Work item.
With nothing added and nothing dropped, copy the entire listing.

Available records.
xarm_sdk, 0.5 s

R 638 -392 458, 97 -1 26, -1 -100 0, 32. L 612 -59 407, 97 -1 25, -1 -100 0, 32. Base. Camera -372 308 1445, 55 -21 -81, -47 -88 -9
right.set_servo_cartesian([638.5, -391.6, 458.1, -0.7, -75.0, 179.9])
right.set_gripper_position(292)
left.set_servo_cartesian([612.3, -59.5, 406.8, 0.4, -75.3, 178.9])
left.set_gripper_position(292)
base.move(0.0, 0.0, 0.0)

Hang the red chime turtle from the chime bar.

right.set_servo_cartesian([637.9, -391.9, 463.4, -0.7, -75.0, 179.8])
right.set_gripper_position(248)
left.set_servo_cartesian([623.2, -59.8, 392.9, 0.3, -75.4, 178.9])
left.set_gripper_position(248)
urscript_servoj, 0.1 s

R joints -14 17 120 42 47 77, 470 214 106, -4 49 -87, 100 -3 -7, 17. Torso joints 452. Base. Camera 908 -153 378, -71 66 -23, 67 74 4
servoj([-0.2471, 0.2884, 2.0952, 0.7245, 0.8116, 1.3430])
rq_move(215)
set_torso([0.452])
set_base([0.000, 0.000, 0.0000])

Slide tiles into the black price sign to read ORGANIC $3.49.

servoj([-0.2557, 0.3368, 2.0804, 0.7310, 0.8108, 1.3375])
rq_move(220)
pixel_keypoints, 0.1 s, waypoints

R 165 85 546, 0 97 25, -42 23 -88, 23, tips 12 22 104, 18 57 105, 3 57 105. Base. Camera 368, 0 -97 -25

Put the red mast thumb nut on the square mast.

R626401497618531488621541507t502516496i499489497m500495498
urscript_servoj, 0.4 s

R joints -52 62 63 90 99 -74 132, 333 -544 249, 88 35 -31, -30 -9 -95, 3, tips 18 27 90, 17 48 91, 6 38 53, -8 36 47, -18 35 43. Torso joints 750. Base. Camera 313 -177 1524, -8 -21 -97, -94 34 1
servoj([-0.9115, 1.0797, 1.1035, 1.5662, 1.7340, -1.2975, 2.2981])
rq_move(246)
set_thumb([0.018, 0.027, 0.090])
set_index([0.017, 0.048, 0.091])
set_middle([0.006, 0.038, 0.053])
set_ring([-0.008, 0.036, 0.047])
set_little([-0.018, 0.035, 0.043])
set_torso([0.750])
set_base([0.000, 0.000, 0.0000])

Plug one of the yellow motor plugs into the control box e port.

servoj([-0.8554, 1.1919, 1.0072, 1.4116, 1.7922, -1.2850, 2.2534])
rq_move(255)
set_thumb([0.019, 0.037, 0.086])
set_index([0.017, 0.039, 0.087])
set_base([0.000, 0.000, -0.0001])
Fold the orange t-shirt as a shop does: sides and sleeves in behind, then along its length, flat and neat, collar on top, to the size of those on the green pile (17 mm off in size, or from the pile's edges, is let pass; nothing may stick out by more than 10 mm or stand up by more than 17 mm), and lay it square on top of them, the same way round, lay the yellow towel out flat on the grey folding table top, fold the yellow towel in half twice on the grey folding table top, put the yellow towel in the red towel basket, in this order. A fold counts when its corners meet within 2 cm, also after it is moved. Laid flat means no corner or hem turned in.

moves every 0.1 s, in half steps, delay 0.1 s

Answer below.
xarm_sdk, 0.5 s

R 638 -392 458, 97 -1 26, -1 -100 0, 32. L 612 -59 407, 97 -1 25, -1 -100 0, 32. Base. Camera -372 308 1445, 55 -21 -81, -47 -88 -9
right.set_servo_cartesian([638.5, -391.6, 458.1, -0.7, -75.0, 179.9])
right.set_gripper_position(292)
left.set_servo_cartesian([612.3, -59.5, 406.8, 0.4, -75.3, 178.9])
left.set_gripper_position(292)
base.move(0.0, 0.0, 0.0)

Hang the red chime turtle from the chime bar.

right.set_servo_cartesian([637.9, -391.9, 463.4, -0.7, -75.0, 179.8])
right.set_gripper_position(248)
left.set_servo_cartesian([623.2, -59.8, 392.9, 0.3, -75.4, 178.9])
left.set_gripper_position(248)
urscript_servoj, 0.1 s

R joints -14 17 120 42 47 77, 470 214 106, -4 49 -87, 100 -3 -7, 17. Torso joints 452. Base. Camera 908 -153 378, -71 66 -23, 67 74 4
servoj([-0.2471, 0.2884, 2.0952, 0.7245, 0.8116, 1.3430])
rq_move(215)
set_torso([0.452])
set_base([0.000, 0.000, 0.0000])

Slide tiles into the black price sign to read ORGANIC $3.49.

servoj([-0.2557, 0.3368, 2.0804, 0.7310, 0.8108, 1.3375])
rq_move(220)
pixel_keypoints, 0.1 s, waypoints

R 165 85 546, 0 97 25, -42 23 -88, 23, tips 12 22 104, 18 57 105, 3 57 105. Base. Camera 368, 0 -97 -25

Put the red mast thumb nut on the square mast.

R626401497618531488621541507t502516496i499489497m500495498
urscript_servoj, 0.4 s

R joints -52 62 63 90 99 -74 132, 333 -544 249, 88 35 -31, -30 -9 -95, 3, tips 18 27 90, 17 48 91, 6 38 53, -8 36 47, -18 35 43. Torso joints 750. Base. Camera 313 -177 1524, -8 -21 -97, -94 34 1
servoj([-0.9115, 1.0797, 1.1035, 1.5662, 1.7340, -1.2975, 2.2981])
rq_move(246)
set_thumb([0.018, 0.027, 0.090])
set_index([0.017, 0.048, 0.091])
set_middle([0.006, 0.038, 0.053])
set_ring([-0.008, 0.036, 0.047])
set_little([-0.018, 0.035, 0.043])
set_torso([0.750])
set_base([0.000, 0.000, 0.0000])

Plug one of the yellow motor plugs into the control box e port.

servoj([-0.8554, 1.1919, 1.0072, 1.4116, 1.7922, -1.2850, 2.2534])
rq_move(255)
set_thumb([0.019, 0.037, 0.086])
set_index([0.017, 0.039, 0.087])
set_base([0.000, 0.000, -0.0001])
Fold the orange t-shirt as a shop does: sides and sleeves in behind, then along its length, flat and neat, collar on top, to the size of those on the green pile (17 mm off in size, or from the pile's edges, is let pass; nothing may stick out by more than 10 mm or stand up by more than 17 mm), and lay it square on top of them, the same way round, lay the yellow towel out flat on the grey folding table top, fold the yellow towel in half twice on the grey folding table top, put the yellow towel in the red towel basket, in this order. A fold counts when its corners meet within 2 cm, also after it is moved. Laid flat means no corner or hem turned in.

moves every 0.1 s, in half steps, delay 0.1 s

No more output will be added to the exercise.